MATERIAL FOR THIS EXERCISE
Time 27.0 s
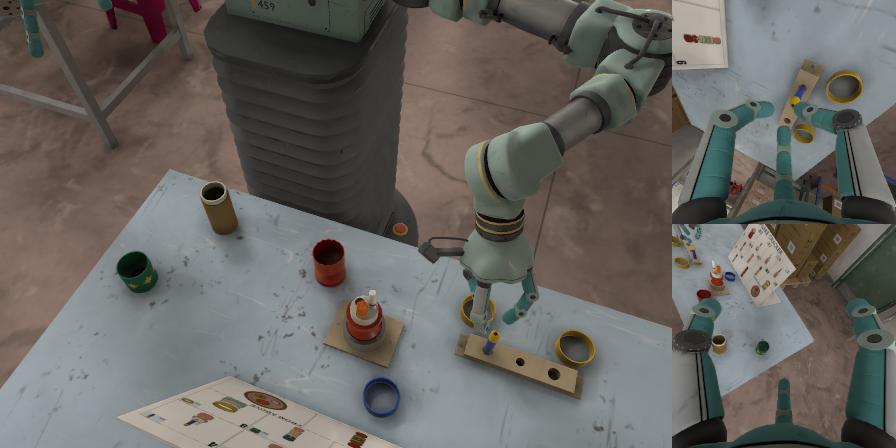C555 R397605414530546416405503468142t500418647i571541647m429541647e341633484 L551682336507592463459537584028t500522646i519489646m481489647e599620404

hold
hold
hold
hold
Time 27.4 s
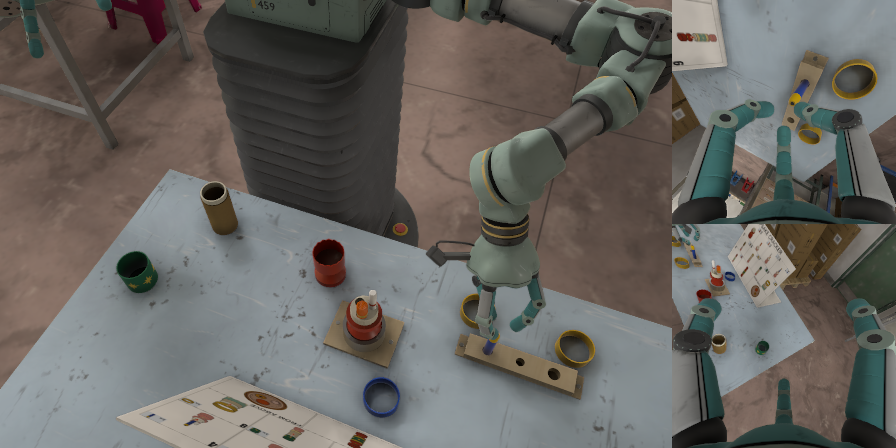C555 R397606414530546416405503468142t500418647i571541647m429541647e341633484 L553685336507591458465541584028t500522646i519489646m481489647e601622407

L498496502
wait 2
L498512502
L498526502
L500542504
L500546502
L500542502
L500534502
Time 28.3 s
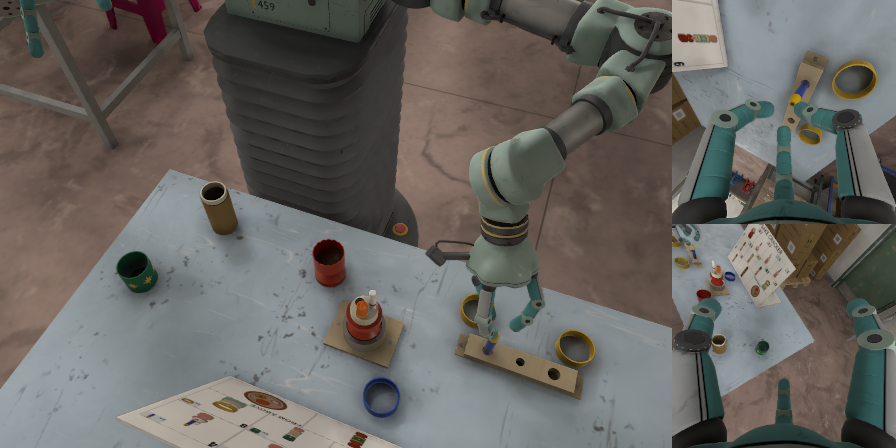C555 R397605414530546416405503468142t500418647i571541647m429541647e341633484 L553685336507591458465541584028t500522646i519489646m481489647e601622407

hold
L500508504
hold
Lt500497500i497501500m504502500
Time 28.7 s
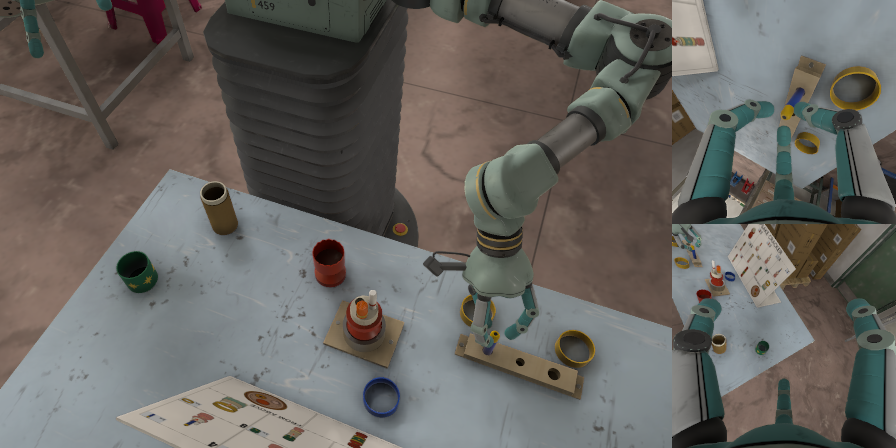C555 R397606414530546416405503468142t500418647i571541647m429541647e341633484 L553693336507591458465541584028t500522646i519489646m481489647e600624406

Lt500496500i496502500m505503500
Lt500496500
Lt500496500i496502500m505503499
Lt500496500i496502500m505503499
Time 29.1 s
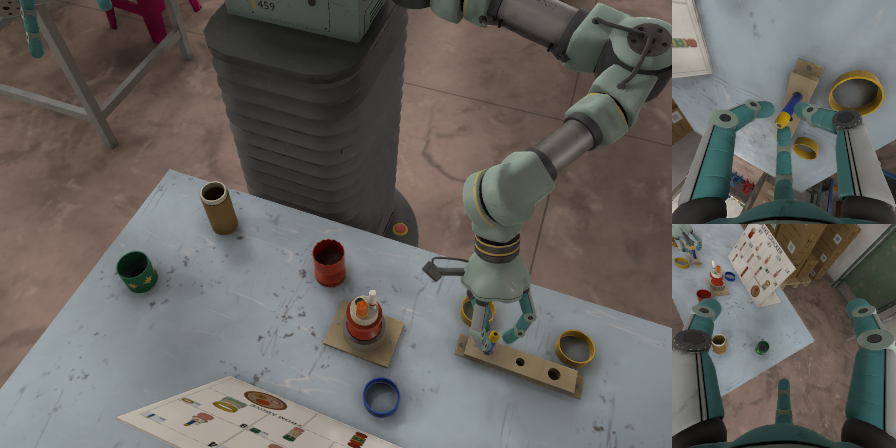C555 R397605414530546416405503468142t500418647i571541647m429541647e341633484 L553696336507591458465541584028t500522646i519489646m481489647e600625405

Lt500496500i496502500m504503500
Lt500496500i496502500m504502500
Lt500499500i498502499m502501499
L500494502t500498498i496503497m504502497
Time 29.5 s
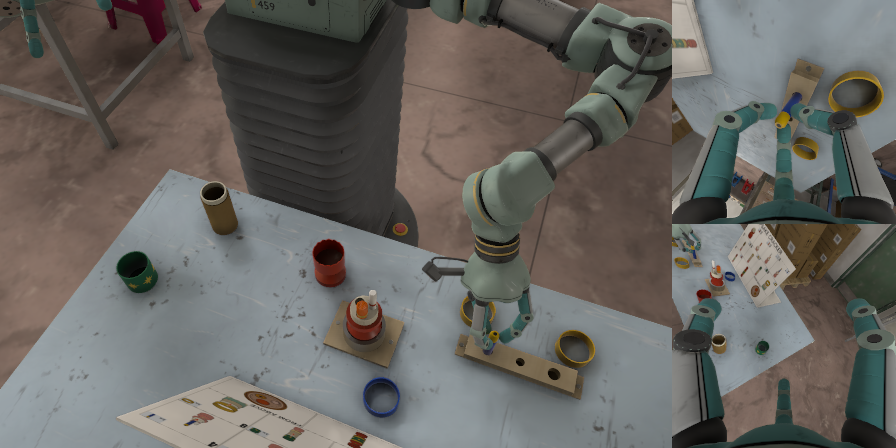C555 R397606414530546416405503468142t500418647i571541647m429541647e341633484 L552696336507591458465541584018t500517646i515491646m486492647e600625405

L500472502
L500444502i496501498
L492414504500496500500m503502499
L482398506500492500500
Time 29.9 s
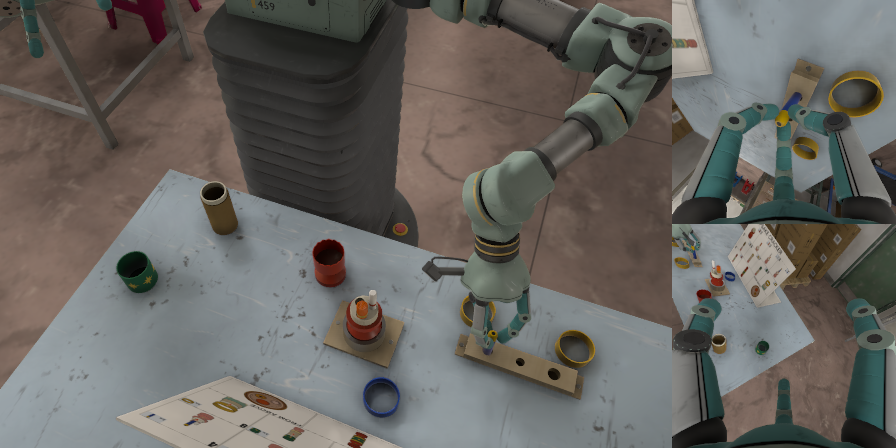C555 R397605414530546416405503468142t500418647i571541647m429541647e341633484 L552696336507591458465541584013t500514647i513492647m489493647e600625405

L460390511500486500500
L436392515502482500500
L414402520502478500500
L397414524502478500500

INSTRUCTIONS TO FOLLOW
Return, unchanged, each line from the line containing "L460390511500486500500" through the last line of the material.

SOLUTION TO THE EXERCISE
L460390511500486500500
L436392515502482500500
L414402520502478500500
L397414524502478500500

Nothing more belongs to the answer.